The judgment of the district court is in all respects affirmed.
AFFIRMED.
Notes
Judge Russell heard oral argument in this case but died prior to the time the decision was filed. The decision is filed by a quorum of the panel pursuant to 28 U.S.C. § 46(d)
Va.Code § 8.2-318 states in pertinent part:
Lack of privity between plaintiff and defendant shall be no defense in any action brought against the manufacturer or seller of goods to recover damages for breach of warranty, express or implied, or for negligence, although the plaintiff did not purchase the goods from the defendant, if the plaintiff was a person whom the manufacturer or seller might reasonably have expected to use, consume, or be affected by the goods....
Va.Code § 8.01-223 provides:
In cases not provided for in § 8.2-318 where recovery of damages for injury to person, including death, or to property resulting from negligence is sought, lack of privity between the parties shall be no defense.
Va.Code § 8.2-714 provides in pertinent part:
(2) The measure of damages for breach of warranty is the difference at the time and place of acceptance between the value of the goods accepted and the value they would have had if they had been as warranted, unless special circumstances show proximate damages of a different amount.
(3) In a proper case any incidental and consequential damages under the next section [§ 8.2-715] may also be recovered.

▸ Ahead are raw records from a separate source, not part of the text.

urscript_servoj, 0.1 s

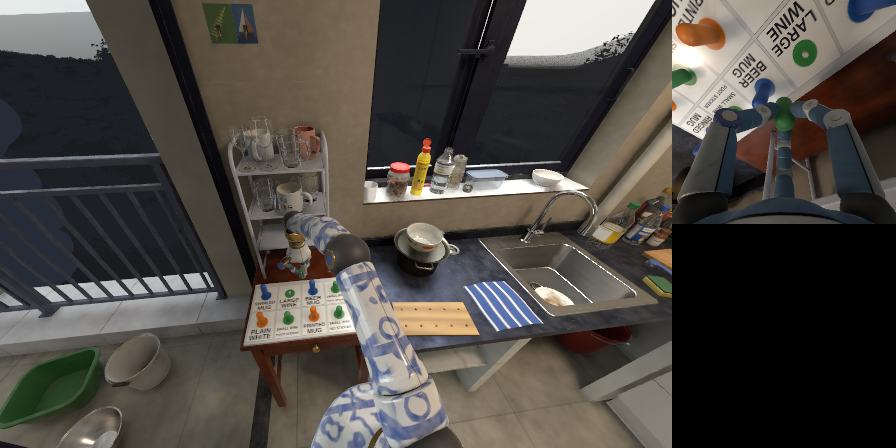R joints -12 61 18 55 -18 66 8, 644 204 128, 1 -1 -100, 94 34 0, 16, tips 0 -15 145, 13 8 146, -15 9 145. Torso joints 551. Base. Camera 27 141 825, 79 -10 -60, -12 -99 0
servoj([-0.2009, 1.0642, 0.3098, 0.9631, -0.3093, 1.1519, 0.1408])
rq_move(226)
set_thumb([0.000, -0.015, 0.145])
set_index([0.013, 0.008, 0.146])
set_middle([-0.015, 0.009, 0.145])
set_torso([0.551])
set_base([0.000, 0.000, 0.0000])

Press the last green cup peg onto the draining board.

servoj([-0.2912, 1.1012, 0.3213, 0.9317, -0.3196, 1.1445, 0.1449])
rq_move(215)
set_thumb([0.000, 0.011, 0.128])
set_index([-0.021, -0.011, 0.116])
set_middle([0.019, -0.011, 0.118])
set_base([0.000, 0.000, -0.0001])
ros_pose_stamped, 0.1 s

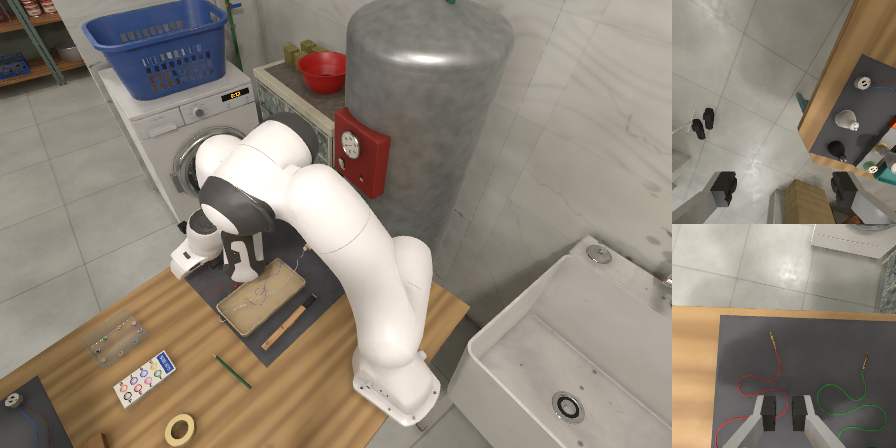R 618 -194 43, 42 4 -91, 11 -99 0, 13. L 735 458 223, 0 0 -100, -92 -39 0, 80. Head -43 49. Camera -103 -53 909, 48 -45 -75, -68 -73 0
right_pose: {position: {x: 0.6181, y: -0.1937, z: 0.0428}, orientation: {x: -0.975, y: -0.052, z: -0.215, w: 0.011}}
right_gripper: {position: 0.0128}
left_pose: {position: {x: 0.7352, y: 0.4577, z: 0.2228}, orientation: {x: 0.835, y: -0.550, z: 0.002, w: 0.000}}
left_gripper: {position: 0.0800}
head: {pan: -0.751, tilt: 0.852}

Va.Code § 8.2-715 provides in pertinent part:
(2) Consequential damages resulting from the seller's breach include
(a) any loss resulting from general or particular requirements and needs of which the seller at the time of contracting had reason to know and which could not reasonably be prevented by cover or otherwise; and
(b) injury to person or property proximately resulting from any breach of warranty.